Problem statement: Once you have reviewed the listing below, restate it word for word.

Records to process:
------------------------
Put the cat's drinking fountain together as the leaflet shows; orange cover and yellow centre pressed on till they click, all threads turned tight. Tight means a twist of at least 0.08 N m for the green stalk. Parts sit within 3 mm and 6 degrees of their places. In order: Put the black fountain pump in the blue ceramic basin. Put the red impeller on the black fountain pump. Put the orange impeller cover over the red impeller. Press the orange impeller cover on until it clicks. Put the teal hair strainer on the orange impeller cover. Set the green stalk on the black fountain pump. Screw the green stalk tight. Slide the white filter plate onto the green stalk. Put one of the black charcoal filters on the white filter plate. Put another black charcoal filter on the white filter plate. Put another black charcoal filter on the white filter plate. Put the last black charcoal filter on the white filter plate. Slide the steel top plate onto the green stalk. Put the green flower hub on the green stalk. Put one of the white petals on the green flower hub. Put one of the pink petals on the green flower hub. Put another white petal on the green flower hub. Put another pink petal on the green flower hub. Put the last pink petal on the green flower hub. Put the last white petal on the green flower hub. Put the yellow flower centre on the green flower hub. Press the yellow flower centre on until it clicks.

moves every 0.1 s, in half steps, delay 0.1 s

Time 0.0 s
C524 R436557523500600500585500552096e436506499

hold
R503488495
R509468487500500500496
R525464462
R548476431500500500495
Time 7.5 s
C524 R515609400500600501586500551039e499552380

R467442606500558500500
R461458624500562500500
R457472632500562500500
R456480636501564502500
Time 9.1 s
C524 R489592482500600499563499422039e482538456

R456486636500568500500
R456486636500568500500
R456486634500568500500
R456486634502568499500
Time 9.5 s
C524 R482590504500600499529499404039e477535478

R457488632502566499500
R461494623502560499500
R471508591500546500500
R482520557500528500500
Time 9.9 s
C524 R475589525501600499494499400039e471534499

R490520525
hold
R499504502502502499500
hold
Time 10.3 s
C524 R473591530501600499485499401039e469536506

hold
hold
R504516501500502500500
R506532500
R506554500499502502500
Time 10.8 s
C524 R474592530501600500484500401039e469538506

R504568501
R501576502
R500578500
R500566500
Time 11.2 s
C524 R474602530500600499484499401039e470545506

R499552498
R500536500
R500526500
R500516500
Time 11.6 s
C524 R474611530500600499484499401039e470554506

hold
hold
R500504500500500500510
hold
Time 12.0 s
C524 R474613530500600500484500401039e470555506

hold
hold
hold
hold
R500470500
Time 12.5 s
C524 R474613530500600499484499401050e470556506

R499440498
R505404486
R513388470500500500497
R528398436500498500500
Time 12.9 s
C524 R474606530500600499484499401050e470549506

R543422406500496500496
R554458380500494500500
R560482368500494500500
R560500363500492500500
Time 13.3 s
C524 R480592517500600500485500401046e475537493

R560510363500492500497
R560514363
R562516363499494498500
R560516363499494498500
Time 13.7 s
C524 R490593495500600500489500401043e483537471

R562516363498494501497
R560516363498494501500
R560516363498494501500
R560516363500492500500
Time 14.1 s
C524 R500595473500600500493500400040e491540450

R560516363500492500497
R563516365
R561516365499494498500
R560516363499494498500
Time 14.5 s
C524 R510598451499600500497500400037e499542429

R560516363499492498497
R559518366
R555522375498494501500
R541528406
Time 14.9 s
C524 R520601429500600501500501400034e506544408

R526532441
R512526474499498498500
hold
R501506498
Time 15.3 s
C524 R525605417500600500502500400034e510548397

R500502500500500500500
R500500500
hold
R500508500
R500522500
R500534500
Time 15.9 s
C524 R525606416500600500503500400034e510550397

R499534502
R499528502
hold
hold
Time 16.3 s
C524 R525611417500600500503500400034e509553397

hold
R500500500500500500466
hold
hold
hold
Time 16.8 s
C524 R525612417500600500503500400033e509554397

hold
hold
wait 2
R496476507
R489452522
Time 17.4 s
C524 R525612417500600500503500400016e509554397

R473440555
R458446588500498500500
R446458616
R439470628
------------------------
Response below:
Put the cat's drinking fountain together as the leaflet shows; orange cover and yellow centre pressed on till they click, all threads turned tight. Tight means a twist of at least 0.08 N m for the green stalk. Parts sit within 3 mm and 6 degrees of their places. In order: Put the black fountain pump in the blue ceramic basin. Put the red impeller on the black fountain pump. Put the orange impeller cover over the red impeller. Press the orange impeller cover on until it clicks. Put the teal hair strainer on the orange impeller cover. Set the green stalk on the black fountain pump. Screw the green stalk tight. Slide the white filter plate onto the green stalk. Put one of the black charcoal filters on the white filter plate. Put another black charcoal filter on the white filter plate. Put another black charcoal filter on the white filter plate. Put the last black charcoal filter on the white filter plate. Slide the steel top plate onto the green stalk. Put the green flower hub on the green stalk. Put one of the white petals on the green flower hub. Put one of the pink petals on the green flower hub. Put another white petal on the green flower hub. Put another pink petal on the green flower hub. Put the last pink petal on the green flower hub. Put the last white petal on the green flower hub. Put the yellow flower centre on the green flower hub. Press the yellow flower centre on until it clicks.

moves every 0.1 s, in half steps, delay 0.1 s

Time 0.0 s
C524 R436557523500600500585500552096e436506499

hold
R503488495
R509468487500500500496
R525464462
R548476431500500500495
Time 7.5 s
C524 R515609400500600501586500551039e499552380

R467442606500558500500
R461458624500562500500
R457472632500562500500
R456480636501564502500
Time 9.1 s
C524 R489592482500600499563499422039e482538456

R456486636500568500500
R456486636500568500500
R456486634500568500500
R456486634502568499500
Time 9.5 s
C524 R482590504500600499529499404039e477535478

R457488632502566499500
R461494623502560499500
R471508591500546500500
R482520557500528500500
Time 9.9 s
C524 R475589525501600499494499400039e471534499

R490520525
hold
R499504502502502499500
hold
Time 10.3 s
C524 R473591530501600499485499401039e469536506

hold
hold
R504516501500502500500
R506532500
R506554500499502502500
Time 10.8 s
C524 R474592530501600500484500401039e469538506

R504568501
R501576502
R500578500
R500566500
Time 11.2 s
C524 R474602530500600499484499401039e470545506

R499552498
R500536500
R500526500
R500516500
Time 11.6 s
C524 R474611530500600499484499401039e470554506

hold
hold
R500504500500500500510
hold
Time 12.0 s
C524 R474613530500600500484500401039e470555506

hold
hold
hold
hold
R500470500
Time 12.5 s
C524 R474613530500600499484499401050e470556506

R499440498
R505404486
R513388470500500500497
R528398436500498500500
Time 12.9 s
C524 R474606530500600499484499401050e470549506

R543422406500496500496
R554458380500494500500
R560482368500494500500
R560500363500492500500
Time 13.3 s
C524 R480592517500600500485500401046e475537493

R560510363500492500497
R560514363
R562516363499494498500
R560516363499494498500
Time 13.7 s
C524 R490593495500600500489500401043e483537471

R562516363498494501497
R560516363498494501500
R560516363498494501500
R560516363500492500500
Time 14.1 s
C524 R500595473500600500493500400040e491540450

R560516363500492500497
R563516365
R561516365499494498500
R560516363499494498500
Time 14.5 s
C524 R510598451499600500497500400037e499542429

R560516363499492498497
R559518366
R555522375498494501500
R541528406
Time 14.9 s
C524 R520601429500600501500501400034e506544408

R526532441
R512526474499498498500
hold
R501506498
Time 15.3 s
C524 R525605417500600500502500400034e510548397

R500502500500500500500
R500500500
hold
R500508500
R500522500
R500534500
Time 15.9 s
C524 R525606416500600500503500400034e510550397

R499534502
R499528502
hold
hold
Time 16.3 s
C524 R525611417500600500503500400034e509553397

hold
R500500500500500500466
hold
hold
hold
Time 16.8 s
C524 R525612417500600500503500400033e509554397

hold
hold
wait 2
R496476507
R489452522
Time 17.4 s
C524 R525612417500600500503500400016e509554397

R473440555
R458446588500498500500
R446458616
R439470628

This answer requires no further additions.